Regency Novel - Classic Regency Fiction

Classic Regency Fiction

This includes works which were actually written between 1811 and 1820, during the Regency era, which is well known for romantic fiction, including the works of Percy Bysshe Shelley, Sir Walter Scott, Susan Ferrier, Maria Edgeworth, ETA Hoffman, and Jane Austen, who is perhaps the best-known author from this period, with many of her novels having been adapted into film in recent years. All of these writers published most of their best-known works during this period. While not novelists, the poetry of writers such as Lord Byron, William Blake, William Wordsworth, and John Keats are worth mentioning, as most of their best-known works were also written during the Regency.

Many of these classic Regency writers are also associated with Romanticism, which is an artistic and intellectual movement that originated in Western Europe in the late 18th century. Romanticism expressed a revolt against the aristocratic, social, and political norms of the Enlightenment period which preceded it. Works during this period stressed strong emotion as a source of aesthetic experience, placing new emphasis on such emotions as anxiety, horror, and the awe experienced when confronting the sublimity of nature. All of these themes are evident in the best-known classic Regency works.

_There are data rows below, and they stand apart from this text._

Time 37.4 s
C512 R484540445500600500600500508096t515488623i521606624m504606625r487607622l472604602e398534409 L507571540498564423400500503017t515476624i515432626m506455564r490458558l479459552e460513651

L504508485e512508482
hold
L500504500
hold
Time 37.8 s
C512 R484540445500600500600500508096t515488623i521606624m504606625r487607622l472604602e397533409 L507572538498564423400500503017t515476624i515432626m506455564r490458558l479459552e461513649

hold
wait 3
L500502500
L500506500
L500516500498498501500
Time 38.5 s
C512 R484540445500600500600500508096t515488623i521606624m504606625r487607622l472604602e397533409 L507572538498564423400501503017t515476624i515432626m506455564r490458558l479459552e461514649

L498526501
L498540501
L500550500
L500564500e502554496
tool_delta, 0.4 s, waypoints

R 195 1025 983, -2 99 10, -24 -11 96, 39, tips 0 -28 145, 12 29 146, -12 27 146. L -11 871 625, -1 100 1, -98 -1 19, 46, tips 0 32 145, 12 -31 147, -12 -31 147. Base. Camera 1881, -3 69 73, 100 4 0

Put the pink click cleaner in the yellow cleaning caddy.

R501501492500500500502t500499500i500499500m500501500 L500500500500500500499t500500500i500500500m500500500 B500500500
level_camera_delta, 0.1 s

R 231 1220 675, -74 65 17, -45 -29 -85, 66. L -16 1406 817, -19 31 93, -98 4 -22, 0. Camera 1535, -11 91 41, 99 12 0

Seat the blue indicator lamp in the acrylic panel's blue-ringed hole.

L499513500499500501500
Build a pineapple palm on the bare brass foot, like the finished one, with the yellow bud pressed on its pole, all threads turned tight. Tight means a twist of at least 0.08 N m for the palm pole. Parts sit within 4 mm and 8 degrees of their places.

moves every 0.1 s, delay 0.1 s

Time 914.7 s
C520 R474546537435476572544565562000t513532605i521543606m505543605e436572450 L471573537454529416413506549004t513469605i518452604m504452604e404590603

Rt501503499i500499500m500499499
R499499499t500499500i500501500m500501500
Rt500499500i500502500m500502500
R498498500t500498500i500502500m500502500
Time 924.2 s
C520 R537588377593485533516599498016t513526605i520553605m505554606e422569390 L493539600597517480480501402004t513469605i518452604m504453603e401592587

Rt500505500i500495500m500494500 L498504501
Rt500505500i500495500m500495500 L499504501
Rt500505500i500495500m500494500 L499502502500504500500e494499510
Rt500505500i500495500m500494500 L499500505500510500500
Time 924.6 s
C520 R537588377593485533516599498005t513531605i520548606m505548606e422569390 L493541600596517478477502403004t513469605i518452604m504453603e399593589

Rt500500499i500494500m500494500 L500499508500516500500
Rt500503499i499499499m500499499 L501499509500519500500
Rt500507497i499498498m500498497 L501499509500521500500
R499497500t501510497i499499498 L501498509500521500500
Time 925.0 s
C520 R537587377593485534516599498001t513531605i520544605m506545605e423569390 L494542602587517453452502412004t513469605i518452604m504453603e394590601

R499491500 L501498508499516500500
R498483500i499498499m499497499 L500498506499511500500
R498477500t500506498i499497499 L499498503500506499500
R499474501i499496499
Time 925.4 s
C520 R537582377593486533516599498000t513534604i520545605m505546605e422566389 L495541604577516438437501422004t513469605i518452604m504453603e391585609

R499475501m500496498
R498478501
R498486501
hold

A marriage based on love was rarely an option for most women in the British Regency, as securing a steady and sufficient income was the first consideration for both the woman and her family. This is most likely why this period yielded so many examples of literary romance: it gave many women the opportunity to live vicariously through the novel's heroine, who generally married someone she loved deeply.

Mary Shelley's Frankenstein was published in 1818, also falling within the Regency era. Some consider it to be the single piece of British literature that best reflects the interests and concerns of the time, specifically the fascination with and fear of the science and technological advances of the times. It is a classic example of horror fiction.